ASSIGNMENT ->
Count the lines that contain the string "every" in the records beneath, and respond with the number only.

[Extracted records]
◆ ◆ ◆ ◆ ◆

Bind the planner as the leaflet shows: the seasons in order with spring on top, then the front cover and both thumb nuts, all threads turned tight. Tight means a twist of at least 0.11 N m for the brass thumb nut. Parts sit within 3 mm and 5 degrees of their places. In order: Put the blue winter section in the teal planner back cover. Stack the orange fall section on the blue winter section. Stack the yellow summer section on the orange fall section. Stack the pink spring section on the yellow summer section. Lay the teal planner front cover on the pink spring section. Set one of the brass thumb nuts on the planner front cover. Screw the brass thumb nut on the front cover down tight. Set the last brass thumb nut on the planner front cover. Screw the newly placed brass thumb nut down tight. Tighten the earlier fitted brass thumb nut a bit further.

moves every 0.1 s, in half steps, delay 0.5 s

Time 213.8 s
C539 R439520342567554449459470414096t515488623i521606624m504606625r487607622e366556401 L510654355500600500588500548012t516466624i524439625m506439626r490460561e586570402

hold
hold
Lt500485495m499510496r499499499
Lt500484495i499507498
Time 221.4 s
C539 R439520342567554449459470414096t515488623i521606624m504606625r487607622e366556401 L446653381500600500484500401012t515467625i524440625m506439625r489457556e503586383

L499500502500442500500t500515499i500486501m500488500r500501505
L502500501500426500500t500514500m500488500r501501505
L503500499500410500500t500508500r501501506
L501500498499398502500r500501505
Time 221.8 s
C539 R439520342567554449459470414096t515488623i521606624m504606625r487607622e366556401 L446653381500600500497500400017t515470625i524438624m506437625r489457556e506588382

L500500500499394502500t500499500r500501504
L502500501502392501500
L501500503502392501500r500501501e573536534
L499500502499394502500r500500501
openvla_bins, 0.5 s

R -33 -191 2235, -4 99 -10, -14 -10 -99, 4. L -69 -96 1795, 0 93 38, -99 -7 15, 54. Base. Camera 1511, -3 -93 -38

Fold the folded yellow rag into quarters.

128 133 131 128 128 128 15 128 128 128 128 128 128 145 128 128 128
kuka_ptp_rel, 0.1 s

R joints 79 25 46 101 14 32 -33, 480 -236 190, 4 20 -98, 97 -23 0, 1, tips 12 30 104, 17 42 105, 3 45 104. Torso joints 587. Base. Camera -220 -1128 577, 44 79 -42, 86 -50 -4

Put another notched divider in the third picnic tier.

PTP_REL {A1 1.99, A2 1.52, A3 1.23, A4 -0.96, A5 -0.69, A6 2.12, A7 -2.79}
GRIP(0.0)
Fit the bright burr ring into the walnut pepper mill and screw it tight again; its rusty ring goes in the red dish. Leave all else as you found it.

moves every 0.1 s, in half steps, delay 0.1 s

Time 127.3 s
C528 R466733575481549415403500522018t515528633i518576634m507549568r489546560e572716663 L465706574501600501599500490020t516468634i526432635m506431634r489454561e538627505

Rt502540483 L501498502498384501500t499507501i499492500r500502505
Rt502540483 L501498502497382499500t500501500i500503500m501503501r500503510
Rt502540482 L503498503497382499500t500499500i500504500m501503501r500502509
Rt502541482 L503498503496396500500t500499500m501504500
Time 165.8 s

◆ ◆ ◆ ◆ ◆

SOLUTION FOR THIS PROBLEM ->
2